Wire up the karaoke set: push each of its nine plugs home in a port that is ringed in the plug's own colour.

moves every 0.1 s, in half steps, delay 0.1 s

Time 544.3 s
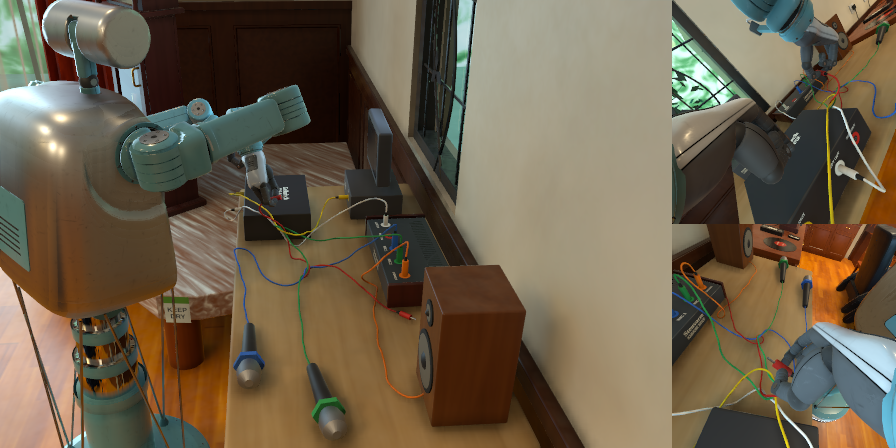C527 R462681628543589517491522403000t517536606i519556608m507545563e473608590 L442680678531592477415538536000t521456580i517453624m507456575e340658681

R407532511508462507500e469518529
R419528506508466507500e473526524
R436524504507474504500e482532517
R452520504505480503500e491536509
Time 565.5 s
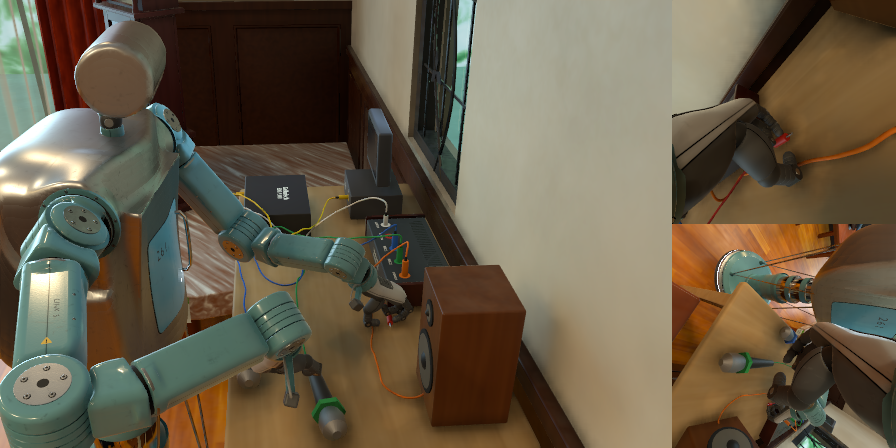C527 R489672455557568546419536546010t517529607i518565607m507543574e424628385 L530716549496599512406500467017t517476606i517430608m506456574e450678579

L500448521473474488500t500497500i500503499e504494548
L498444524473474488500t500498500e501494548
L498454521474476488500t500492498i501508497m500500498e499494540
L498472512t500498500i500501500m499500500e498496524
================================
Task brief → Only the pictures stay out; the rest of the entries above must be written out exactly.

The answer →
Wire up the karaoke set: push each of its nine plugs home in a port that is ringed in the plug's own colour.

moves every 0.1 s, in half steps, delay 0.1 s

Time 544.3 s
C527 R462681628543589517491522403000t517536606i519556608m507545563e473608590 L442680678531592477415538536000t521456580i517453624m507456575e340658681

R407532511508462507500e469518529
R419528506508466507500e473526524
R436524504507474504500e482532517
R452520504505480503500e491536509
Time 565.5 s
C527 R489672455557568546419536546010t517529607i518565607m507543574e424628385 L530716549496599512406500467017t517476606i517430608m506456574e450678579

L500448521473474488500t500497500i500503499e504494548
L498444524473474488500t500498500e501494548
L498454521474476488500t500492498i501508497m500500498e499494540
L498472512t500498500i500501500m499500500e498496524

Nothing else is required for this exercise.